3. Registration Status

Dasatinib is TGA registered for the following indications:

  • Treatment of adults aged 18 years or over with newly diagnosed Ph+ CML in the chronic phase;
  • Treatment of adults aged 18 years or over with chronic, accelerated or myeloid or lymphoid blast phase CML with resistance or intolerance to prior therapy including imatinib;
  • Treatment of adults aged 18 years or over with Ph+ ALL with resistance or intolerance to prior therapy.

4. Listing Requested and PBAC’s View

The submission sought a listing consistent with imatinib’s restriction for the chronic phase of CML and provided the following abridged restriction:

Authority Required

Initial treatment of patients in the chronic phase of chronic myeloid leukaemia expressing the Philadelphia chromosome or the transcript, bcr-abl tyrosine kinase, and who have a primary diagnosis of chronic myeloid leukaemia.
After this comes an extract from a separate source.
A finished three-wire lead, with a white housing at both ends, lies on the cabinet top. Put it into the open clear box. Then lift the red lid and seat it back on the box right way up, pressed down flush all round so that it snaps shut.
Continuing treatment of patients who have received initial treatment with dasatinib mesylate as a pharmaceutical benefit for the chronic phase of chronic myeloid leukaemia and who have demonstrated either a major cytogenetic response or less than 1% bcr-abl level in the blood in the preceding 12 months.

For PBAC’s view, see Recommendation and Reasons.

5. Clinical Place for the Proposed Therapy

CML is a rare, myeloproliferative disorder. The use of bone marrow transplantation/stem cell transplantation is the only potential curative option for patients with CML. However, this is an option for very few patients due to patient age, the presence of co-morbidities and the absence of suitably matched donors. Currently, imatinib at a dose of 400 mg/day or 600 mg/day is first line therapy for patients newly diagnosed with CML in the chronic phase. For patients who are intolerant of imatinib, fail to achieve a response or lose a previously obtained response with imatinib, dasatinib and nilotinib are second-line treatment options.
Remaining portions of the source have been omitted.